Selected Skirmishes: Medical Malpractice
ClintonCare's Hypocritical Oath: First, do some harm.
I propose the following anti-crime program for America: federal funds for midnight basketball in Washington, D.C., eligibility limited to the White House gang-bangers who concocted the Clinton Health Care fiasco. Those Generation Xers have all that energy and nothing to do late at night but cook up predatory social welfare schemes. I say: Put 'em on the court and keep 'em off the computer terminals where they will do real harm, tearing up markets and destroying family-doctor relationships decades in the making. And, while you're at it, you might toss in a little supervisorial grant to me, Tom Hazlett. I could referee—it would give me a chance to blow the whistle on those neighborhood toughs.
Many accuse the Clintonites of concocting a hastily contrived, ill-thought-out health-reform plan. The naysayers simply fail to see its intricate logic. For instance, with all the unemployment the Plan would have wrought, queuing up in long lines at the doctor's office wouldn't have imposed much of a social cost. Jobless folks have time to kill. Now that's planning ahead.
Hillary's theory is that we are oppressed by drug companies and heartless insurance executives, and that her plan to shove everyone into regulated co-ops will allow us to bargain down the moneychangers with tough spending caps.
A second opinion is in order. Mine is this: The top-down approach to health care aims to control costs by reducing quality. The price controls, both implicit and explicit, are a scam.
One doesn't lower "costs" by giving a patient who is screaming for 100 ccs of Demerol two tablets of Tylenol instead. Tell the patient who's about to have a cold, shiny, stainless steel probe shoved up his digestive tract that the more accurate survey device, an MRI machine, is beyond his Alliance's global budgetary guidelines. Now, sir, bend over. This may be the one pain our president fails to feel.
I have lived in a Japanese hospital, survived on Japanese hospital food, and sampled their health-care system firsthand. They have their successes-that's—why I traveled there—but on average, there is no match: You'd rather get sick in America. And not just because we still speak English.
Having comparison shopped, I can vouch for it: The American system is outstanding. It is too damned expensive, and reforms that promote genuine competition (such as letting midwives deliver babies and nurses give physicals) would be superb. But exploding costs are tied directly to third-party payment systems, particularly the government's. Medicare/Medicaid expenses grow exponentially; the ballooning federal deficit is propelled by them. While private insurers are moving to HMOs and pre-paid plans that attempt to rationalize expenditures, I get just a bit itchy when I am told that the federal government has got a grand plan. Would you hire the architect who built the ramshackle hovel down the road?
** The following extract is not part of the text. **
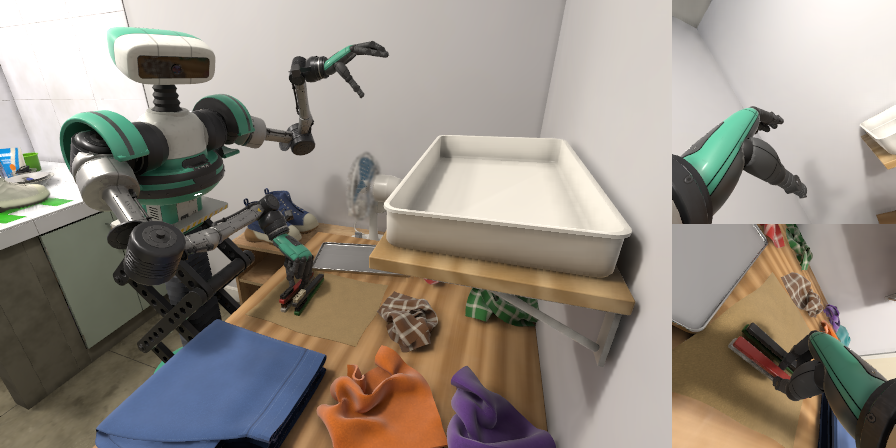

And the Clintonites have already engineered a health-care slum: the vaunted children's vaccination program. The plan called for the Good People in Washington to rationalize and nationalize the inoculation of America's youth. Isn't it preposterous that we can put a man on the moon but can't get preschoolers their shots? (Never mind that most everyone is already getting them.)
Administration officials vilified the private sector while portraying their own trickle-down approach as enlightened and humane. They touted it as a demonstration of federal sweetness to come. What came instead was reality. After spending $700,000 on a plan to store the bulk of the nation's vaccine supply, they've junked their government-issue refrigerators and the plan is a shambles. The federal scheme may even result in fewer children getting their shots.
Oops. This was supposed to be the easy way to start. Indeed, Friend of Hillary Marian Wright Edelman, chairwoman of the Children's Defense Fund, was a strong proponent of the national vaccine plan. As late as June 1994 she wrote: "The storage and delivery of vaccines is not a difficult task. It is a function the states have performed efficiently for years." By August, the administration had given up on this no-brainer. I can't wait until they get to the hard parts.
Alas, we face an incredibly steep learning curve. The New York Times editorial page, staring straight at the vaccine debacle, fears it was a tactical error to make the vaccine program an example of what the administration wanted to do to us: "Some officials recklessly advertised the vaccine distribution program as a dress rehearsal for their efforts to restructure the entire health care delivery system," the Times opined. "That was unfortunate. The larger goal…should not be made to suffer from one silly but correctable blunder."
If failing to inoculate children is "silly," perhaps messing up our kidney dialysis system would be characterized as "zany." Here we have the smoking gun—and the "wacky" Times wants to bar the evidence. Let's hope there's no exclusionary rule in the court of public opinion and that the jury remembers the Clintons' brave testimony when the health-care verdict is at long last handed down.
Contributing Editor Thomas W. Hazlett teaches economics and public policy at the University of California, Davis.